Sometime after their return to Paris from Canada, Hemingway met the Pfeiffer sisters. When in June 1925 Hemingway and Richardson left Paris for their annual visit to Pamplona—the third year they had done so—they were accompanied by a group of American and British expatriates, including Pauline Pfeiffer. The trip inspired Hemingway's first novel The Sun Also Rises, which he began to write immediately after the fiesta, finishing it in September. In November, as a birthday present for Richardson, Hemingway bought Joan Miró's painting The Farm.

=== Divorce ===
Their marriage disintegrated as Hemingway was writing and revising The Sun Also Rises, but he still dedicated the novel to "Hadley and ...John Hadley Nicanor". For a second time they went to Schruns for Christmas, this time joined by Pauline Pfeiffer. After Christmas Hemingway returned to Paris with Pfeiffer, leaving Richardson with Bumby in Austria. While Richardson was in Austria, Hemingway sailed to New York then returned to Paris in March, at which time his affair with Pauline may have begun. In the spring of 1926, Richardson became aware of the affair, but she endured Pauline's presence in Pamplona that July. On their return to Paris, Richardson and Hemingway decided to separate, and Richardson formally requested a divorce in the fall. By November they had split their possessions, and Richardson accepted Hemingway's offer of the royalties from The Sun Also Rises. The couple divorced in January 1927, and Hemingway married Pauline Pfeiffer in May the same year.

== Paul Mowrer ==
Richardson stayed in France until 1934. Among her many friends in Paris was Paul Mowrer, foreign correspondent for the Chicago Daily News, whom she had met in the spring of 1927, not long after her divorce was finalized. A journalist and political writer, in 1929 Mowrer won the Pulitzer Prize. On July 3, 1933, after a five-year courtship, Richardson and Paul Mowrer were married in London. Richardson was especially grateful for Mowrer's warm relationship with Bumby. Not long after the two married, they moved back to the U.S. to Lake Bluff, Illinois, a suburb of Chicago, where they lived during World War II. She continued to receive royalties from The Sun Also Rises, which included the royalties for the 1957 film.

== A Moveable Feast ==
Hemingway's memoir A Moveable Feast, not published until 1964, three years after Hemingway's death, captures Hemingway's marriage to Richardson and their life together in Paris during the early to mid-1920s.

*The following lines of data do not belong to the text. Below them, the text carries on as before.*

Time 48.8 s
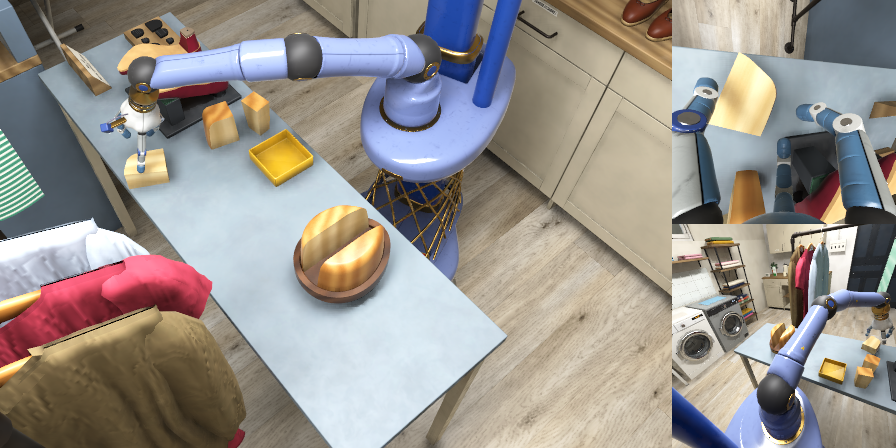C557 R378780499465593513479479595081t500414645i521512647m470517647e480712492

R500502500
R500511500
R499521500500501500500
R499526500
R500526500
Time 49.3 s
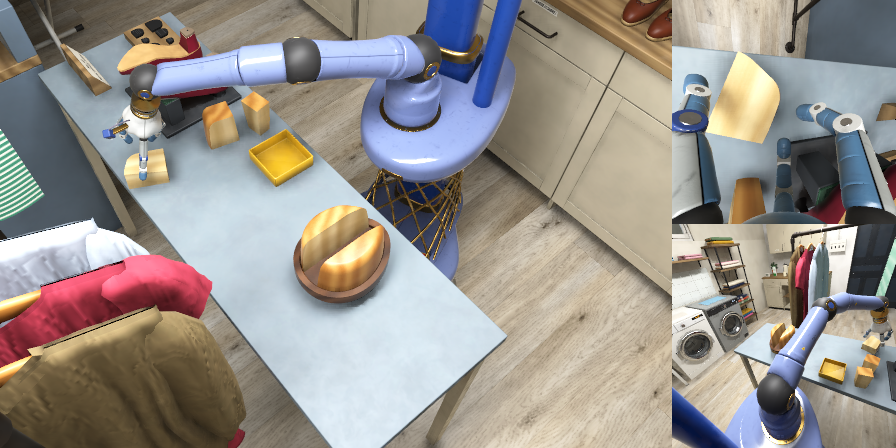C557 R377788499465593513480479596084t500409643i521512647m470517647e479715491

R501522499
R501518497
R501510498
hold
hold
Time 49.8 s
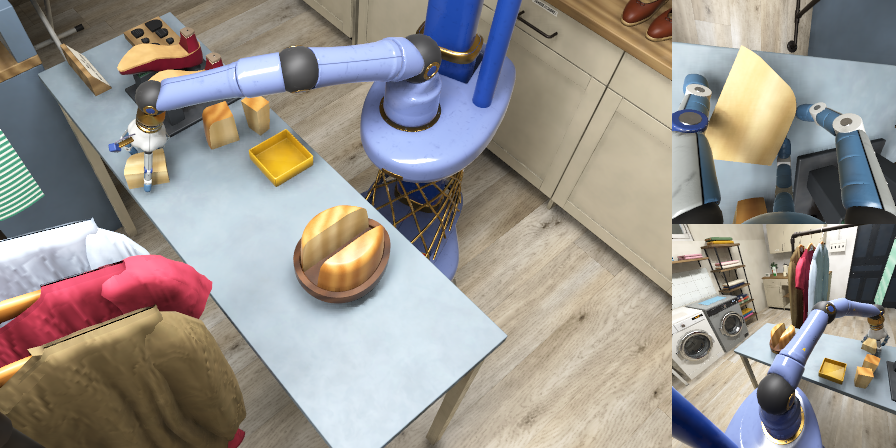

== Later years and death ==
When Richardson left her marriage to Hemingway, she left the limelight. She reportedly saw Hemingway only twice after their divorce. In July 1939, she and Mowrer ran into him while vacationing in Wyoming, and, according to A. E. Hotchner, the last time Hemingway reported seeing Richardson was after a brief and spontaneous meeting in Paris.

Richardson died on January 22, 1979, in Lakeland, Florida, at the age of 87. She is buried in New Hampshire at Chocorua Cemetery in Tamworth.

In 1992, Gioia Diliberto published a biography called Hadley, reissued in 2011 as Paris Without End: The True Story of Hemingway's First Wife. It is based on extensive research including the author's exclusive access to a series of taped conversations with Richardson.

In 2011, Paula McLain published The Paris Wife: A Novel, telling the story of Richardson's relationship with Hemingway in "her voice". Although a work of fiction, its narrative is faithful to the known facts.